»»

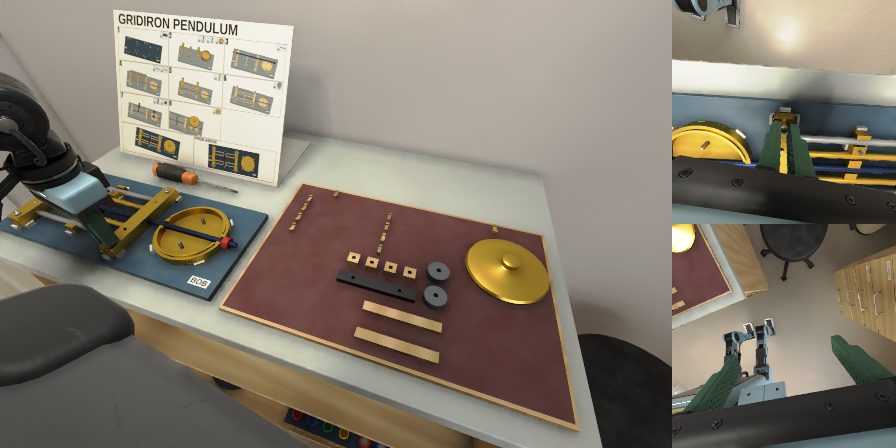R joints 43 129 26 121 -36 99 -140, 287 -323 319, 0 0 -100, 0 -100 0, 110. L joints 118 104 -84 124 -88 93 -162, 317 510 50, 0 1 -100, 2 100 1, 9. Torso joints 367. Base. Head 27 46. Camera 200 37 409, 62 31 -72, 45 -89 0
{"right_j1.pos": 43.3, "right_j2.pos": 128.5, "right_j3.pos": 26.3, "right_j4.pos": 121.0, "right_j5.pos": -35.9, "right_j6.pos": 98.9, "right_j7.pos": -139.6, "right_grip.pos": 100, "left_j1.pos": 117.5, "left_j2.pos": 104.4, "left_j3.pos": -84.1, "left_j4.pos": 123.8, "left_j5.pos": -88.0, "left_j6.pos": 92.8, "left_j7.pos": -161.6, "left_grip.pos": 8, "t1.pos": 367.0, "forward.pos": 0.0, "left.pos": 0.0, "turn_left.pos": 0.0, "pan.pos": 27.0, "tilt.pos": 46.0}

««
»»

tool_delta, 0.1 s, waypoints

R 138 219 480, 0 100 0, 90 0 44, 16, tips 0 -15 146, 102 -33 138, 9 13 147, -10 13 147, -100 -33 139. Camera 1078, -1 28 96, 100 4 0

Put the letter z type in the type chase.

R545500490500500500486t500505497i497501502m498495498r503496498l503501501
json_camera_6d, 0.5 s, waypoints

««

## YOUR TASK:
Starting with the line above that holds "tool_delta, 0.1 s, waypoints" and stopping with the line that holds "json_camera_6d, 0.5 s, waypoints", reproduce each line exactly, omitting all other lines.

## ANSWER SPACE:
tool_delta, 0.1 s, waypoints

R 138 219 480, 0 100 0, 90 0 44, 16, tips 0 -15 146, 102 -33 138, 9 13 147, -10 13 147, -100 -33 139. Camera 1078, -1 28 96, 100 4 0

Put the letter z type in the type chase.

R545500490500500500486t500505497i497501502m498495498r503496498l503501501
json_camera_6d, 0.5 s, waypoints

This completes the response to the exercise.